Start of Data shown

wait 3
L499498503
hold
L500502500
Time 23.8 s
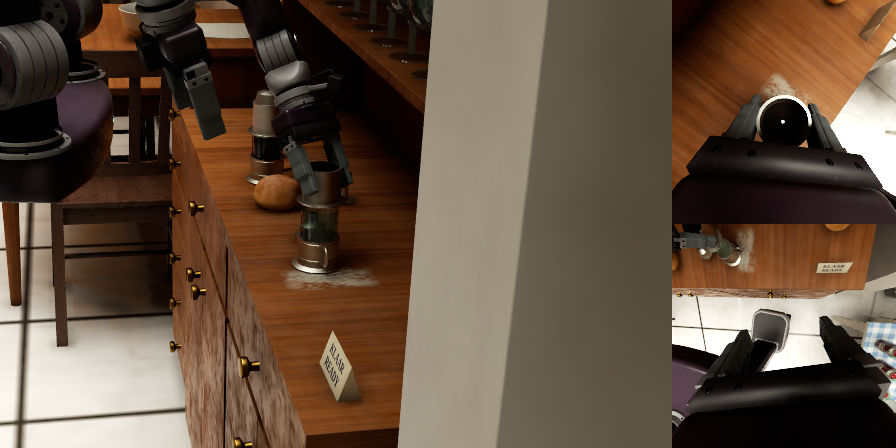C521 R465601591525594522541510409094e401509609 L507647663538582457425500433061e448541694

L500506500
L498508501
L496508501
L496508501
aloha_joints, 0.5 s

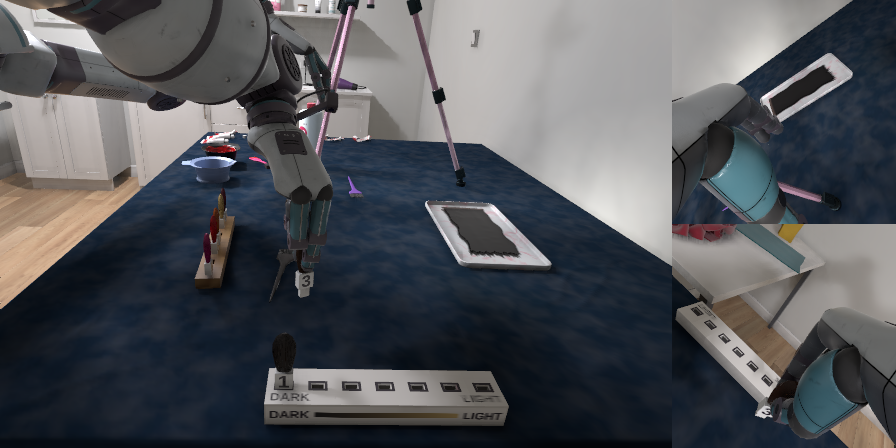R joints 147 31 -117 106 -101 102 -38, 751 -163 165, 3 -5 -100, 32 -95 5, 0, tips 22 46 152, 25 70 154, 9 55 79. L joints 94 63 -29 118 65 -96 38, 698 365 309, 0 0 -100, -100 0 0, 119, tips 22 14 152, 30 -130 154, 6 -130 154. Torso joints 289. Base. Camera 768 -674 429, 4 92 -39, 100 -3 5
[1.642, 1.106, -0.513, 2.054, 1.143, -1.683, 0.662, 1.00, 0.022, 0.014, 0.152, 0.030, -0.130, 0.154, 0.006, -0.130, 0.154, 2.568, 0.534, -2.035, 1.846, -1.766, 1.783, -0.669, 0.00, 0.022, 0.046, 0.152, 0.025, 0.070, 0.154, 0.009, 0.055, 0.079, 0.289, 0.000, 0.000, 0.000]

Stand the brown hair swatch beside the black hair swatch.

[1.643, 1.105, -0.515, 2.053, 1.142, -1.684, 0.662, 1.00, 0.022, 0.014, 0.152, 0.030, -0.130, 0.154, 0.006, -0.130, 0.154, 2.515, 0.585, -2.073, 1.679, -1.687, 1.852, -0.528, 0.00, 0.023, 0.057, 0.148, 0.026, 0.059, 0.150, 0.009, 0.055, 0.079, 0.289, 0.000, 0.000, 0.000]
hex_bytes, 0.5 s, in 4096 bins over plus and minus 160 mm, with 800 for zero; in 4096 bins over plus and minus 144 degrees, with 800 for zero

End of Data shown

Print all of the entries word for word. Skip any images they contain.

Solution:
wait 3
L499498503
hold
L500502500
Time 23.8 s
C521 R465601591525594522541510409094e401509609 L507647663538582457425500433061e448541694

L500506500
L498508501
L496508501
L496508501
aloha_joints, 0.5 s

R joints 147 31 -117 106 -101 102 -38, 751 -163 165, 3 -5 -100, 32 -95 5, 0, tips 22 46 152, 25 70 154, 9 55 79. L joints 94 63 -29 118 65 -96 38, 698 365 309, 0 0 -100, -100 0 0, 119, tips 22 14 152, 30 -130 154, 6 -130 154. Torso joints 289. Base. Camera 768 -674 429, 4 92 -39, 100 -3 5
[1.642, 1.106, -0.513, 2.054, 1.143, -1.683, 0.662, 1.00, 0.022, 0.014, 0.152, 0.030, -0.130, 0.154, 0.006, -0.130, 0.154, 2.568, 0.534, -2.035, 1.846, -1.766, 1.783, -0.669, 0.00, 0.022, 0.046, 0.152, 0.025, 0.070, 0.154, 0.009, 0.055, 0.079, 0.289, 0.000, 0.000, 0.000]

Stand the brown hair swatch beside the black hair swatch.

[1.643, 1.105, -0.515, 2.053, 1.142, -1.684, 0.662, 1.00, 0.022, 0.014, 0.152, 0.030, -0.130, 0.154, 0.006, -0.130, 0.154, 2.515, 0.585, -2.073, 1.679, -1.687, 1.852, -0.528, 0.00, 0.023, 0.057, 0.148, 0.026, 0.059, 0.150, 0.009, 0.055, 0.079, 0.289, 0.000, 0.000, 0.000]
hex_bytes, 0.5 s, in 4096 bins over plus and minus 160 mm, with 800 for zero; in 4096 bins over plus and minus 144 degrees, with 800 for zero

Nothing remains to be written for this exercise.